Improve performance of moc on Windows, perhaps by allowing multiple input files

    XMLWordPrintable

Details

    • Suggestion
    • Resolution: Unresolved
    • P3: Somewhat important
    • None
    • 5.12.5, 5.14.0
    • Build tools: moc
    • None
    • Windows 10 build 1903 and 1910

      msvc 2017

    • Windows

    Description

      tl;dr:

      Satisfying #include files is a substantial bottleneck for moc on Windows. This bottleneck is particularly problematic when some or all of the following conditions is true: multiple moc processes are running at once; certain UWP (Universal Windows Platform) applications are running; mocable files #include more files than strictly necessary. Changes to how a project is moced can reduce the build time of an application substantially.

      The measurements made below were done using a 64-bit build of Qt 5.12.5 but I have tested 5.14.0 and get similar results.

      Problem:

      mocing a large, complicated project with lots of mocable files can be very slow on Windows. This is primarily because each mocable file is moced by a separate instance of moc. The way that moc satisfies #include statements is that it generates a proposed full path by iterating through all paths in INCLUDEPATH and appending a leaf name to the base path. moc then tests whether the proposed file exists. This can result in hundreds or thousands of attempts to access an invalid file path during the duration of a single moc process. moc does cache the files that it finds, but this cache is not shared between moc processes.

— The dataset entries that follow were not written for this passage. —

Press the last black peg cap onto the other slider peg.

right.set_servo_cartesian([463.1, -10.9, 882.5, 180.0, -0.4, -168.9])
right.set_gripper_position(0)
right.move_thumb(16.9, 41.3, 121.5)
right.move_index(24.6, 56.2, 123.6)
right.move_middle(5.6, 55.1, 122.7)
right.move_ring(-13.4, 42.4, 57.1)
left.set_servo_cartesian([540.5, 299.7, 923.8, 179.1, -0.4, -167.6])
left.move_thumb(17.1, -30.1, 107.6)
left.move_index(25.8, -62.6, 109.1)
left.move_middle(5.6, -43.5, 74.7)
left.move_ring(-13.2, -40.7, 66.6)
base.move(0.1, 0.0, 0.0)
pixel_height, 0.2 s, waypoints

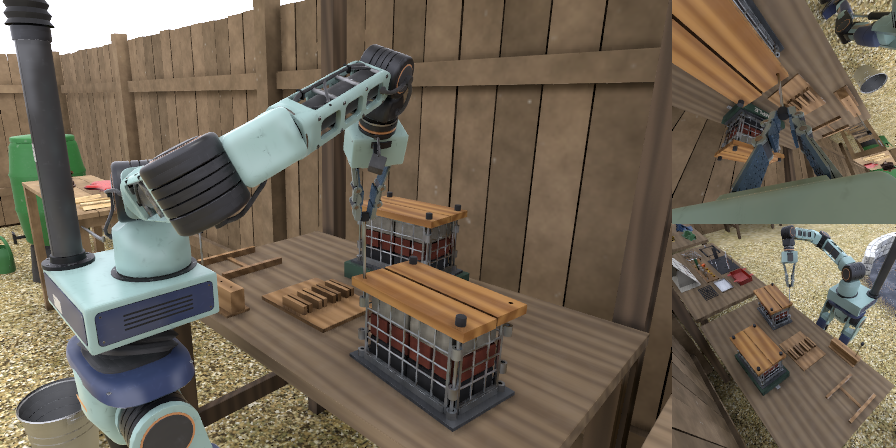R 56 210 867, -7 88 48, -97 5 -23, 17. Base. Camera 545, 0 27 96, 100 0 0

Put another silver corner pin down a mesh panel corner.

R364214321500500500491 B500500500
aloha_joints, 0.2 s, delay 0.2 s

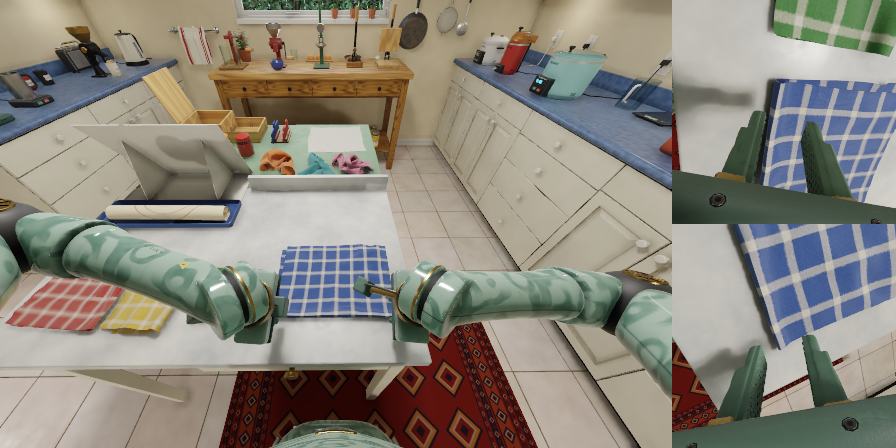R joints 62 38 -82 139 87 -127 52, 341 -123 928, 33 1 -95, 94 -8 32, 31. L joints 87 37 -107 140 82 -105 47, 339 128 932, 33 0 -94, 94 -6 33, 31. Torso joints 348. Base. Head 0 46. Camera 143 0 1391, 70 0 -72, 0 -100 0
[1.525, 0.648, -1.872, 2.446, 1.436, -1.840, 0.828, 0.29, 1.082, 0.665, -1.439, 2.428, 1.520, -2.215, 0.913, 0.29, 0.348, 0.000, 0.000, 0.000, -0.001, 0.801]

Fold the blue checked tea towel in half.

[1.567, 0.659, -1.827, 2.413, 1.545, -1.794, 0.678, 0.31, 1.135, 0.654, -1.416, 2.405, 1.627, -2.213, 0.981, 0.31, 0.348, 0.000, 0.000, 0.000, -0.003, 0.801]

      Some numbers from an actual project with about 550 mocable files and 50 paths in INCLUDEPATH (plus about 10 more added by Qt's regular moc implementation):

      number of attempts to open a file or directory that is invalid: 20.6 milion
      number of attempts to open a file or directory that are successful: 2.3 million
      Total time attributed to failures: 355 seconds (cpu time)
      Total time attributed to successes: 32 seconds (cpu time)
      Total wall clock time attributed to all moc.exe calls: 67 seconds

       

      The above numbers were for a debug build using the msvc 2017 compiler on Windows 10 build 1903. The machine has a 16 core/32 thread AMD ThreadRipper processor, 32 GB RAM, and NVMe storage.

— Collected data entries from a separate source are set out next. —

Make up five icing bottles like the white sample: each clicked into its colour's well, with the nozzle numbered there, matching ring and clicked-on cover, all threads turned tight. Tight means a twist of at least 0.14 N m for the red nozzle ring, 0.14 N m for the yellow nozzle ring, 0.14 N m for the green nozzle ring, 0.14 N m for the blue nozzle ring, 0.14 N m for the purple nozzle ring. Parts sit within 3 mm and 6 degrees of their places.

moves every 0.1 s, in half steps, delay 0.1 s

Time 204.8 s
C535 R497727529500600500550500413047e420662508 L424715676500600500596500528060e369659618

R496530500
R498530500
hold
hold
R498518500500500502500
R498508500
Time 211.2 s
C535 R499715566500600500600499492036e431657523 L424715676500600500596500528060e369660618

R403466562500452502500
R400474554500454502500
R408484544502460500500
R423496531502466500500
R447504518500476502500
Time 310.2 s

      Profiling data collected during the build above shows that moc.exe spends >95% of the time satisfying #include statements, and almost all of this time is spent in the Windows API call GetFileAttributesEx, so the moc code itself is not directly to blame (see note 1).

      Additional complication:

      Starting with Windows 10 build 1903, certain UWP applications can cause additional minifilter drivers to be started. Minifilter drivers insert themselves into file I/O operations and we have observed that certain minifilter drivers, when active, can substantially increase the execution time of moc.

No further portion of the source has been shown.